If I was to describe in one word, what the upper Hunter Valley needs to be in the future, the word would be innovative.
I say this because I have a long family connection to innovation in Australia.
My great-grandfather, Fred Mills, was mayor of Clermont in the Isaac region of Queensland for 40 years.
During his time in office, he supported the establishment of the first open-cut thermal coal mine in Australia, Blair Athol.
In 1930, Clermont was struggling through the Great Depression.
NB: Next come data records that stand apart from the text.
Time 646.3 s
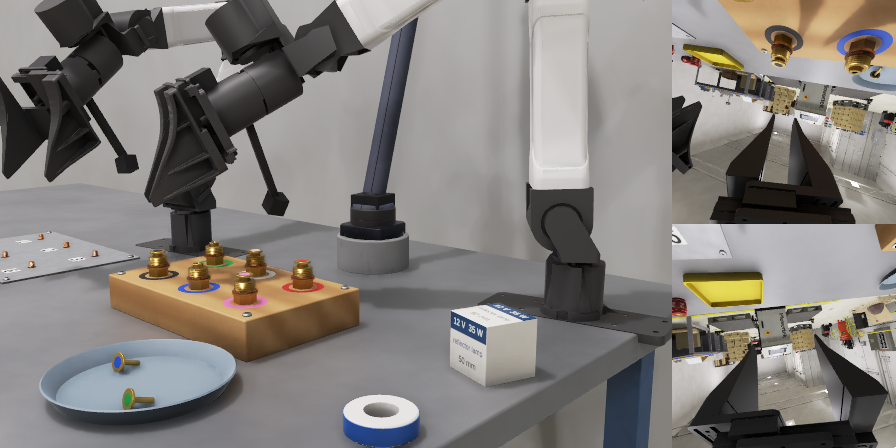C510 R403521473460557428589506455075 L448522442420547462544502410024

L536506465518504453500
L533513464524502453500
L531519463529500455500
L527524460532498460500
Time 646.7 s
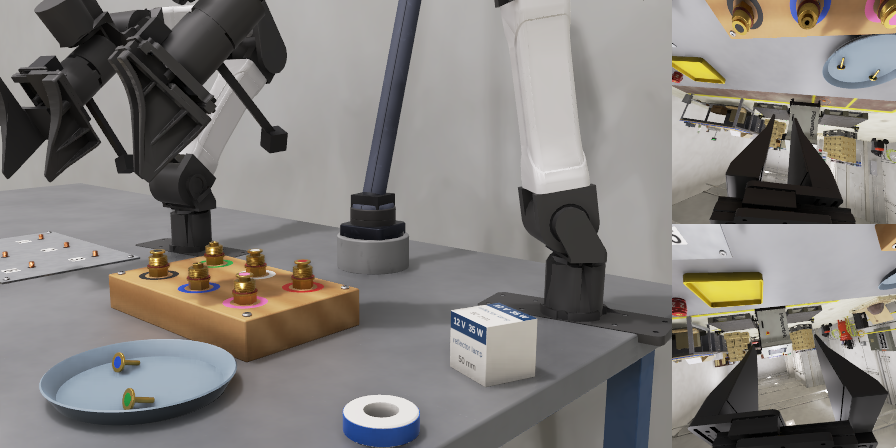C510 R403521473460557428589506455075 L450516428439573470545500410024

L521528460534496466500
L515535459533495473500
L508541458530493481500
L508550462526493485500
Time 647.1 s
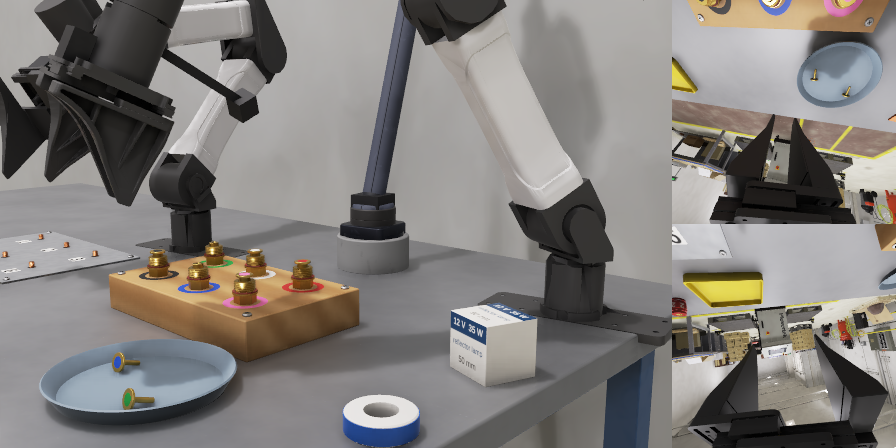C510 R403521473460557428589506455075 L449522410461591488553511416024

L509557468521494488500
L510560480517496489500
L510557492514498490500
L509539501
Fred, like many others, saw open-cut mining as an innovative opportunity for local employment.
Fast-forward to 2021 and once again, regional towns like ours are struggling through financial hardship because of a global pandemic.
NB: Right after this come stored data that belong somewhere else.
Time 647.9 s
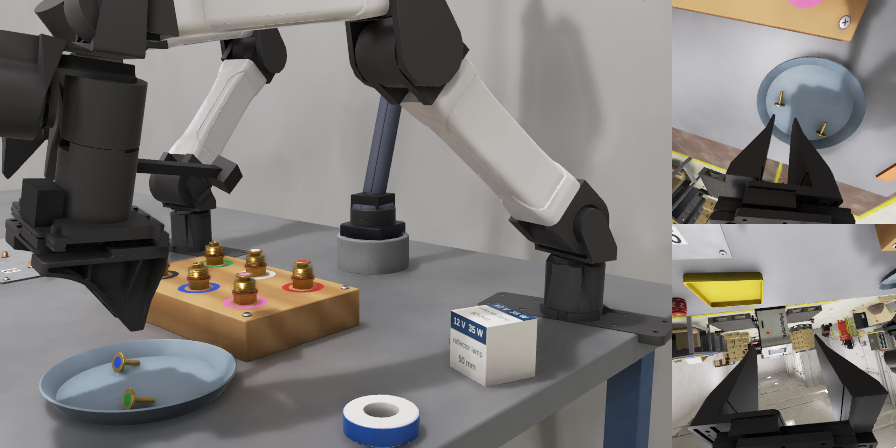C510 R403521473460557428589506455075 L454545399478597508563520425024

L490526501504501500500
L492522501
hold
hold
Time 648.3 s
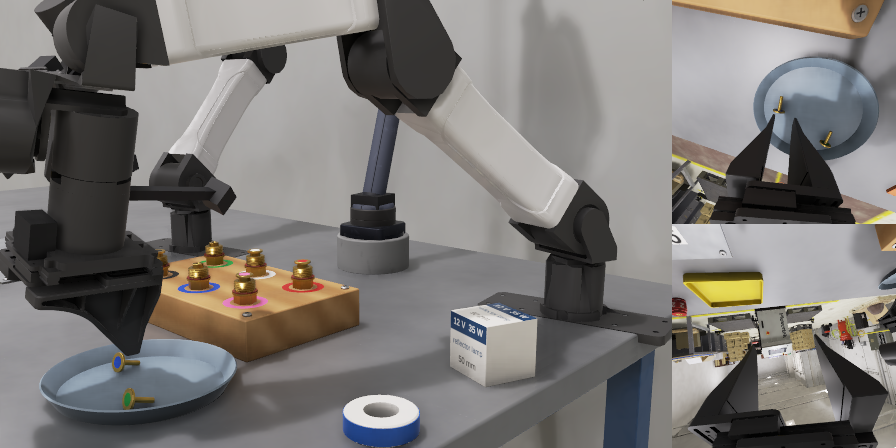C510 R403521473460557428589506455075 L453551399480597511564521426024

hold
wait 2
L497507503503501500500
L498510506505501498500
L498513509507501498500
We must again look to new technology and innovation to future-proof our communities.
My cattle farm, located on the outskirts of Singleton - the heartland of New South Wales' coal mining industry - is one example of how innovation and technology is changing our way of life here.
As a fourth generation farmer to graze this land, I had to think about what the future would look like if I didn't take climate action.
The sooner we reach net-zero emissions, the sooner Australia benefits from the innovation and investment in new jobs and new industries.
Having the energy infrastructure in place to reach net zero emissions will also deliver cheaper, cleaner and more reliable energy for households and businesses.
My property is powered by solar power and batteries, I use sustainable farming techniques, such as rotationally grazing our cattle, sheep and chickens to increase soil carbon sequestration, and we have planted native tree and vegetation shelterbelts to protect the animals, as well as storing as much carbon on my farm as possible.
For farmers, capturing renewable energy and sequestering carbon on our own lands is innovative, makes financial sense and should be widely adopted.
Yet, in my region of the Hunter Valley, we are seeing more proposed coal mining developments, the route of the proposed Hunter Gas Pipeline cuts through farmland and the state government is even considering opening up agricultural land for coal seam gas exploration and fracking.
This is a regressive approach, and we simply don't need this any more. For the residents like myself, who will be voting in the Upper Hunter by-election, these are all things to consider.
We have an opportunity to look to the future and show our support for the innovation that will ultimately change our way of life for the better.
We all have a responsibility and role to play in shaping our future.
Sophie Nichols is a young grazier from Singleton in New South Wales.